COLUMBUS, Ohio (Reuters) - Democratic presidential contender Joe Biden questioned surging rival Elizabeth Warren’s credibility on Wednesday, accusing her of failing to be open with voters about how she would pay for her ambitious Medicare for All healthcare proposal.
Biden said it was “about time” that Warren, who has been steadily rising in opinion polls of the Democratic White House race for two months, face scrutiny on her plan for a government-run healthcare system.
“She’s going to have to tell the truth, or the question will be raised about whether or not she’s going to be candid and honest with the American people,” Biden told reporters in Columbus, Ohio.
His comments came the day after a Democratic debate marked by repeated attacks on Warren by her more moderate White House rivals that exposed the party’s divisions on issues like healthcare and taxes.
Warren has risen in the past month into a virtual tie with Biden, the former vice president, atop polls to pick a challenger to Republican President Donald Trump in the November 2020 election.
In Tuesday’s debate in Ohio, moderates Pete Buttigieg, the mayor of South Bend, Indiana, and U.S. Senator Amy Klobuchar aggressively challenged Warren to explain how she would pay for ambitious proposals including the Medicare for All plan based on the government-run insurance system for Americans aged 65 and older.
Warren, a U.S. senator from Massachusetts and a leading progressive voice in the party, stayed calm under the attacks as she described her proposals to end income inequality and level the economic playing field for workers.
But Warren did not directly respond to questions about whether she would raise taxes for the healthcare plan, although she said she would not sign any bill that does not lower healthcare costs for middle-class families.
“I have made clear what my principles are here, and that is that costs will go up for the wealthy and for big corporations and, for hard-working middle-class families, costs will go down,” Warren said in the debate.
Biden said it was an ironic stance for Warren, who repeatedly promises she has “a plan for everything.”
“It’s fascinating that the person who has a plan for everything has no plan on the single most consequential issue in this election in the minds of the American people across the board,” Biden said.
“Tell us how you’re going to do what you say you’re going to do,” Biden said, adding “credibility matters.”
The sharp exchanges before and after the debate were a sign of the heightened stakes less than four months before the first nominating contest in Iowa on Feb. 3.
Many of the contenders also face a scramble to qualify for the next Democratic debate in Georgia in November, when polling and fundraising qualifying criteria will be even tougher.
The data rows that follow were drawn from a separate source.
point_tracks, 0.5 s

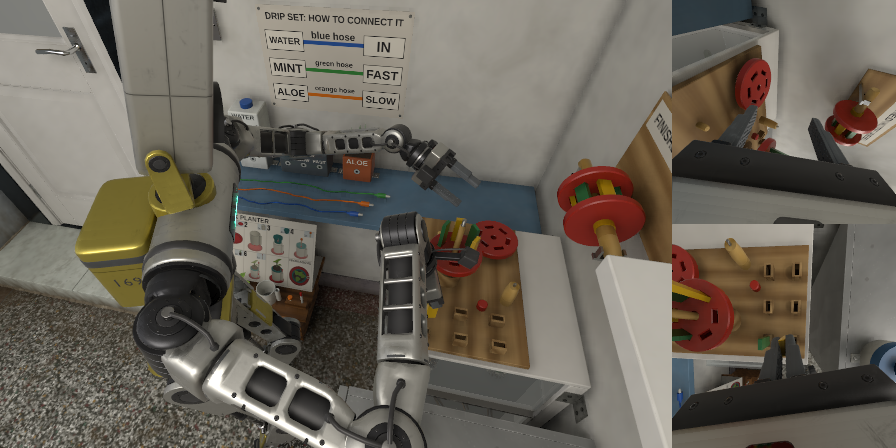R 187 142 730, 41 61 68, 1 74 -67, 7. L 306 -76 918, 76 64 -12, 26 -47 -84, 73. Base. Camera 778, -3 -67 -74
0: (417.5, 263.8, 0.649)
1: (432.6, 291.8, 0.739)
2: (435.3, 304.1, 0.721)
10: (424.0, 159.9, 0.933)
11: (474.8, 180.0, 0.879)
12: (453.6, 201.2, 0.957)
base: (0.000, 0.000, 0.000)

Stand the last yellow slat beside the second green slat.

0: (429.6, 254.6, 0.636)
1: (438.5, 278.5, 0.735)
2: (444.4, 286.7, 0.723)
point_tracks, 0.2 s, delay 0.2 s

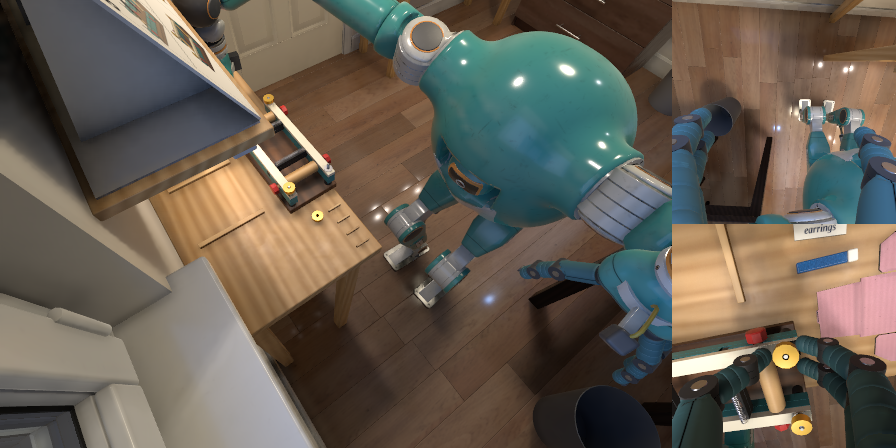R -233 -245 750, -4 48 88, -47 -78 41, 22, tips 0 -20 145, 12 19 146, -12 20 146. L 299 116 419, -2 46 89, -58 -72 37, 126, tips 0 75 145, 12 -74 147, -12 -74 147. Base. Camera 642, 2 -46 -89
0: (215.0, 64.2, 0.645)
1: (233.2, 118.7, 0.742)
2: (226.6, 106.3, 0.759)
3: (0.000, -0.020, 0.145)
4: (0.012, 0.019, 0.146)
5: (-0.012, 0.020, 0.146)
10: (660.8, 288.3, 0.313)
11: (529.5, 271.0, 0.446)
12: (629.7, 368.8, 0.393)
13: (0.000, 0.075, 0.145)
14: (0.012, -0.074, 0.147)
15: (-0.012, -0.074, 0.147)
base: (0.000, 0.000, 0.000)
So far, just eight candidates have qualified.
Biden said it was “absolutely ridiculous” that Warren would not delve into the details of her healthcare proposal, drawing a comparison to Trump.
“The last thing the Democrats should be doing is playing Trump’s game and trying to con the American people to think this is easy. There’s nothing easy about it,” he said.
Trump has repeatedly called Biden corrupt since Democrats in Congress opened an impeachment inquiry focused on Trump’s efforts to pressure Ukraine to investigate unsubstantiated charges that Biden improperly tried to aid his son Hunter’s business interests in Ukraine.
Biden said Trump was “running the most corrupt government in the history of the United States” and taunted Trump for his refusal to release his taxes.
“Even Richard Nixon released his tax return,” Biden said. “Mr. President, release your tax returns, or shut up.”
Trump, who has blasted the impeachment probe and denied any wrongdoing, dismissed the field of Democratic candidates on Wednesday, tweeting: “Now you see why they have no choice but to push a totally illegal & absurd Impeachment of one of the most successful Presidents!”